IL-1β causes macrophage ferroptosis by directly causing lipid oxidation
As first line of defense against bacterial infections, macrophages developed several strategies for bacteria, such as limiting the iron acquisition, which is one of the most important regulatory pahway of host cells for iron homeostasis[27]. Considering the dependence of pathogenic microorganisms on iron, and it has been reported that IL-1β has a close relationship with iron transport by affecting the expression of hepcidin,FPN and CP[3; 28]. Is it thus likely that the excessive uptake of iron by cells is responsible for the ferroptosis caused by macrophage[29]. However, several experiments showed that, despite the constant observation of lipid oxidation in macrophages as well as the expression of PTGS2, there was no significant difference in the intracellular iron content between the infection and the control groups (Fig. 4D-F).

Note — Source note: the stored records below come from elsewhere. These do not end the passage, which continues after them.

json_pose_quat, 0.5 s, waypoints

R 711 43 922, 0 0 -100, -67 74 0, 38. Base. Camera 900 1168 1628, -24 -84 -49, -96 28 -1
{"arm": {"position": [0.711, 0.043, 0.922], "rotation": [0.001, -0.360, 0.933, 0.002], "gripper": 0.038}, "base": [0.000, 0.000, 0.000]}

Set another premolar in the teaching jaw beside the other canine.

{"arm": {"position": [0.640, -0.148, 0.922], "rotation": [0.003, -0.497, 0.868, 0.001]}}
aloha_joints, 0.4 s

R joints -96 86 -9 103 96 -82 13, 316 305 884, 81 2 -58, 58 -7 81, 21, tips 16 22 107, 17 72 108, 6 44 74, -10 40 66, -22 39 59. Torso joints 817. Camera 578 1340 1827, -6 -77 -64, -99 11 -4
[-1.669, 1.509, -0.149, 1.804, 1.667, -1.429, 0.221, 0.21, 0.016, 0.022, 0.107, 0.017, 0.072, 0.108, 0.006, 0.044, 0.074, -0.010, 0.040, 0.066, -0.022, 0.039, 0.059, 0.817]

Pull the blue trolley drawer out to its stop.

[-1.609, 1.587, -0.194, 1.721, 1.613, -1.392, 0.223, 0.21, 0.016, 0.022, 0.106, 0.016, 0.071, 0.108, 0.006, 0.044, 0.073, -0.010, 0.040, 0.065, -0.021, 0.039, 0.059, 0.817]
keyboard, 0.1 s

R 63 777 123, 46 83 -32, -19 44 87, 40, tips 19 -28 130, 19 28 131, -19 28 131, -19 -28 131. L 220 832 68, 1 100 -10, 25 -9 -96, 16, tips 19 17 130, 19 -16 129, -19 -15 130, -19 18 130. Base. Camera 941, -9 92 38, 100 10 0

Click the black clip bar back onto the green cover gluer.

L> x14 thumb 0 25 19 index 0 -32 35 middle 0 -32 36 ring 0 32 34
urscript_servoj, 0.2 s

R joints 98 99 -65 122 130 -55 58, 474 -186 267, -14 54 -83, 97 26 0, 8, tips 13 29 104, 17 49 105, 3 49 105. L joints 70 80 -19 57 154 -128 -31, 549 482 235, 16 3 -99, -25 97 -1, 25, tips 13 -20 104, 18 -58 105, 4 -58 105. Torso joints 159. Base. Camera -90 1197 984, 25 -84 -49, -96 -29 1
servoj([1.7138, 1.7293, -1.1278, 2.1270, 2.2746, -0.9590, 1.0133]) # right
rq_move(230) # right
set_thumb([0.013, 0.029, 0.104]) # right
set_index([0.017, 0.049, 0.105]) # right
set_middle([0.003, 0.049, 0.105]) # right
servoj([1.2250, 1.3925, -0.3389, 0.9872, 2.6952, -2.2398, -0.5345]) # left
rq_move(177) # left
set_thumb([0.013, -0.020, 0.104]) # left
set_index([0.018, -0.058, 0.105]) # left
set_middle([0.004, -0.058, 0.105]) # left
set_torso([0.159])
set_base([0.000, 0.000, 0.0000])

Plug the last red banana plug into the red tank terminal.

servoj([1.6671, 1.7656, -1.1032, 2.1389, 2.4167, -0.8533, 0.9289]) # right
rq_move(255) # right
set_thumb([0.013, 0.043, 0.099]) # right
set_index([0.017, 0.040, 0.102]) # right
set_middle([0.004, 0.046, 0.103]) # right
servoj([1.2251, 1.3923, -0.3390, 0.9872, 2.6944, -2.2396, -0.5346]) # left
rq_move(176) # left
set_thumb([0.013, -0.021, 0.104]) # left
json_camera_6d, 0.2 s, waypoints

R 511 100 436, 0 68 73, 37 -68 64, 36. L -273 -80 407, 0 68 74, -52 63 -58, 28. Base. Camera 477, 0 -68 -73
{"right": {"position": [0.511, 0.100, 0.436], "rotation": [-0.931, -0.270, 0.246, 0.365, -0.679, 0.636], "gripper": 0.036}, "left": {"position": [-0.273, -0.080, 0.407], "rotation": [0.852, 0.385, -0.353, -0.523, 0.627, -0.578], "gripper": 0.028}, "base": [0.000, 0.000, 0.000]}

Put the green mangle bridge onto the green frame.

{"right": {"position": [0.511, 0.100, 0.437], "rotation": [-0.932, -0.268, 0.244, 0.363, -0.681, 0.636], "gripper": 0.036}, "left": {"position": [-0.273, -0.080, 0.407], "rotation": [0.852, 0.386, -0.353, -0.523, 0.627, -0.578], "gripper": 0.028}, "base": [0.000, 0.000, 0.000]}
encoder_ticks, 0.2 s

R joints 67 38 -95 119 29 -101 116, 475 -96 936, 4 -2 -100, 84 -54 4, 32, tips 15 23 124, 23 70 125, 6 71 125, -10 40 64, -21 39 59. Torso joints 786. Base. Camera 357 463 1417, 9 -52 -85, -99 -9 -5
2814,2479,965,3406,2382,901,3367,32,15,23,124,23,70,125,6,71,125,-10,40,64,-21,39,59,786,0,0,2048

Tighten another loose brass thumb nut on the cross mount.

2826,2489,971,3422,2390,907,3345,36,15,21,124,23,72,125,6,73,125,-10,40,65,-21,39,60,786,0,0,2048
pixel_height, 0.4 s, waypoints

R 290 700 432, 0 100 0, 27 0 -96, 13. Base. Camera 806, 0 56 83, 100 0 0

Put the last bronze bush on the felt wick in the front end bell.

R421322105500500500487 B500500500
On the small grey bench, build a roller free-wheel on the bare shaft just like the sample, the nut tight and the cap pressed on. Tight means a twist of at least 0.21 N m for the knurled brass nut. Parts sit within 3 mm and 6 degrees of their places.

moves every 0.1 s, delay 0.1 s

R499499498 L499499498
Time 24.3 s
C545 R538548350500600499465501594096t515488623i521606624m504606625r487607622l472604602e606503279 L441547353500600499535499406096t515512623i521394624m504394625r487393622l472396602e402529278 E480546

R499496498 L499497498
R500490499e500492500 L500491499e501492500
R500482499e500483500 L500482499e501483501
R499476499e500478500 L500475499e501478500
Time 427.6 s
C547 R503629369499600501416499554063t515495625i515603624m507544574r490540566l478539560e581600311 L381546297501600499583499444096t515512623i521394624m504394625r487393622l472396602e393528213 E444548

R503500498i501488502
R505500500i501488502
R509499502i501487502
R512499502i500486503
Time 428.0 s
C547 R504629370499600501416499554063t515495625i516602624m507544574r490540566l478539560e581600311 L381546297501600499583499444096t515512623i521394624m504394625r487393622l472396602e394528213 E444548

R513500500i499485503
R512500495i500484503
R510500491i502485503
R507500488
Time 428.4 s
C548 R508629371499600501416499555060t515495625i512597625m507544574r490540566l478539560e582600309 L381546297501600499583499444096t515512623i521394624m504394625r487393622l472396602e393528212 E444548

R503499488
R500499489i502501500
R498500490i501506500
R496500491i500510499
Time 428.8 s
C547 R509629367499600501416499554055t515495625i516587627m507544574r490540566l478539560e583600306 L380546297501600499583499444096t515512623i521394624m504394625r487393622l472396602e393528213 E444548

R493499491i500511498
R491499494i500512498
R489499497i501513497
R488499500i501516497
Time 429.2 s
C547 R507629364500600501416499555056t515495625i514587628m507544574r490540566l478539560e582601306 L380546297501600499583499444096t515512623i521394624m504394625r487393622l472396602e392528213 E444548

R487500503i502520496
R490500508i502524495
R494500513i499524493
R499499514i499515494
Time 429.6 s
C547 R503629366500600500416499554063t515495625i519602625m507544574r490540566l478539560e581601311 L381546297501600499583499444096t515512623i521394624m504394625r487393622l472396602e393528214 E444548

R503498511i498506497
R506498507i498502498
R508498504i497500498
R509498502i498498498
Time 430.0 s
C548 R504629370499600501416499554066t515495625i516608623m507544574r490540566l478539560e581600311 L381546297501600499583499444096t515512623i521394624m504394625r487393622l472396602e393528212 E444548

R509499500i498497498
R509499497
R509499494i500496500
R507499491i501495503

Consistently, no significant changes were observed in the expression of key genes related to the metabolism of iron ions, such as FTH, FTL and FPN (Fig. 4G). But the qPCR results showed significantly increased levels of SLC7A11, GPX4, ALOX15, and LPCAT3 after IL-1β treatment (Fig. 5A). And the four genes aforementioned are closely related to lipid oxidation[30]. In detail, Slc7a11 is a key component of the system Xc, and the Xc-GSH-GPX4 axis is crucial for the cellular antioxidant activity, while ACSL4 and ALOX15 are key genes inducing phospholipid oxidation and they can be both inhibited by GPX4[30; 31; 32]. Therefore, we speculate a direct role of IL-1β in the lipid oxidation. Indeed, after inhibiting the expression of ALOX15 with inhibitor PD146176 [33], IL-1β was unable to cause lipid oxidation in macrophages anymore (Fig. 5B, C). Therefore, we infer that IL-1β may lead to ferroptosis in macrophages by directly inducing lipid oxidation.